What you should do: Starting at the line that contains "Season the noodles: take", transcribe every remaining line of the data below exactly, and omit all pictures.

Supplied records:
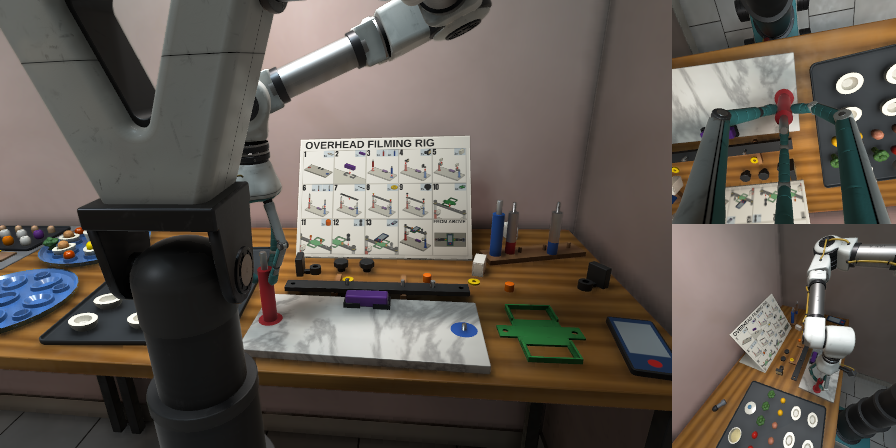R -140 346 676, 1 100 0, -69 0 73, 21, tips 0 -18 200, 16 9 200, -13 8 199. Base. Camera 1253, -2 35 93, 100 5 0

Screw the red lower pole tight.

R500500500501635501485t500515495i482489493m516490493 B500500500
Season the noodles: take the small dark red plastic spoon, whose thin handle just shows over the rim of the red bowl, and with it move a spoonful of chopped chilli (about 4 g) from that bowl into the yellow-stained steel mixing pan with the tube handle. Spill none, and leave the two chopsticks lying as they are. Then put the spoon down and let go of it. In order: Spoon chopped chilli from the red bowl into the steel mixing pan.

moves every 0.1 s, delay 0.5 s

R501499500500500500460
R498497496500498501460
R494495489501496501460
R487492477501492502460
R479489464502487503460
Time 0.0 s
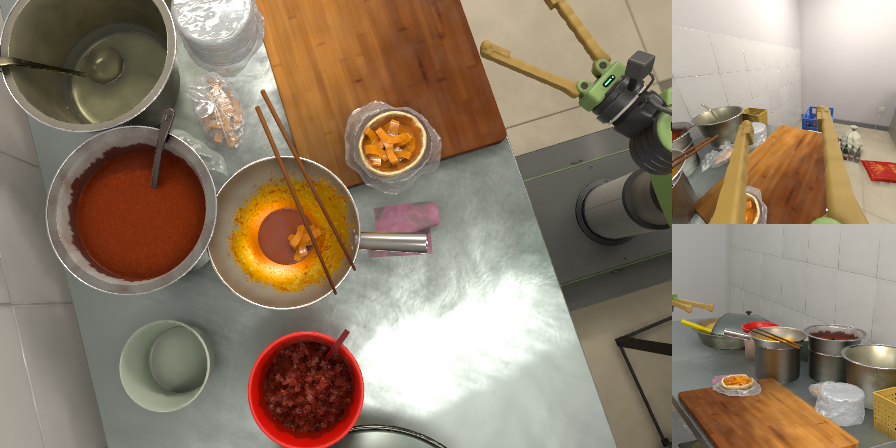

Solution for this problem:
Season the noodles: take the small dark red plastic spoon, whose thin handle just shows over the rim of the red bowl, and with it move a spoonful of chopped chilli (about 4 g) from that bowl into the yellow-stained steel mixing pan with the tube handle. Spill none, and leave the two chopsticks lying as they are. Then put the spoon down and let go of it. In order: Spoon chopped chilli from the red bowl into the steel mixing pan.

moves every 0.1 s, delay 0.5 s

R501499500500500500460
R498497496500498501460
R494495489501496501460
R487492477501492502460
R479489464502487503460
Time 0.0 s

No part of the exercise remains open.